2. The device of claim 1 further comprising (iii) a battery connected to said wireless communication module and said pneumatic valve switching module.

3. The device of claim 2 further comprising a battery charger adapted to be powered by supply air duct static pressure.

4. The device of claim 1 wherein said switching valves are two way valves.

5. The device of claim 1 wherein said switching valves are three way valves.

6. The device of claim 1 wherein said communication module is adapted to wirelessly receive signals from an environmental sensor.

7. The device of claim 1 wherein said communication module is adapted to receive a signal from a supply air temperature sensor.

8. A pneumatic thermostat by-pass control system comprising:

(a) a control computer capable of receiving an environmental input signal from an environmental sensor associated with a space within a building and sending a wireless on/off/auto output signal based on said environmental input signal;

(b) a pneumatically controlled environmental control device for controlling the environment in said space;

(c) a pneumatic thermostat by-pass control device comprising: (i) a wireless communication module for receiving said on/off/auto output signal from said control computer, (ii) a pneumatic valve switching module in communication with said wireless communication module, wherein said pneumatic valve switching module comprises a first pneumatic input, a first pneumatic output and a first switching valve, wherein said first pneumatic input and said first pneumatic output are pneumatically connected to said first switching valve, said first pneumatic output is pneumatically connected to said pneumatically controlled environmental control device, and wherein said first pneumatic input is in pneumatic communication with an existing pneumatic thermostat in response to said on/off/auto output signal from said control computer and a second pneumatic input, a second pneumatic output and a second switching valve, wherein said second pneumatic input and said second pneumatic output are pneumatically connected to said second switching valve, said second pneumatic output is pneumatically connected to said pneumatically controlled environmental control device, wherein said second pneumatic input is pneumatically connected to an existing main air supply and wherein said existing main air supply is in pneumatic communication with said environmental control device in response to said on/off/auto output signal from said control computer, (iii) a source of electrical power connected to said wireless communication module and said pneumatic valve switching module; wherein, in response to said wireless on/off/auto output signal from said control computer, said communication module sends an input signal to said pneumatic valve switching module; and wherein in response to said input signal, said pneumatic valve switching module changes the position of said first or second switching valves to send a pneumatic output signal to said pneumatically controlled environmental control device to control the environment in said space.

9. The system of claim 8 wherein said environmental control device is a heating device.
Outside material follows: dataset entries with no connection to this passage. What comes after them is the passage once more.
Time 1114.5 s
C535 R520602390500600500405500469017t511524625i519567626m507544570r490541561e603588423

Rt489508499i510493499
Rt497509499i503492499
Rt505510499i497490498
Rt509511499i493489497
10. The system of claim 8 wherein said environmental control device is a cooling device.

11. The system of claim 8 wherein said environmental control device is a heating device and a cooling device.

12. The system of claim 8 further comprising a wireless environment sensor in said room or region capable of wirelessly communicating with said communication module.

13. The system of claim 8 further comprising a battery as said source of said electric power to said communication module and said switching module.

14. The system of claim 13 further comprising a battery charger to recharge said battery.

15. The system of claim 14 wherein said battery charger is powered by supply air duct static pressure.

16. The system of claim 8 further comprising a supply air temperature sensor in communication with said communication module.

17. The system of claim 8 wherein said pneumatic thermostat by-pass control device is located in the ceiling of said space.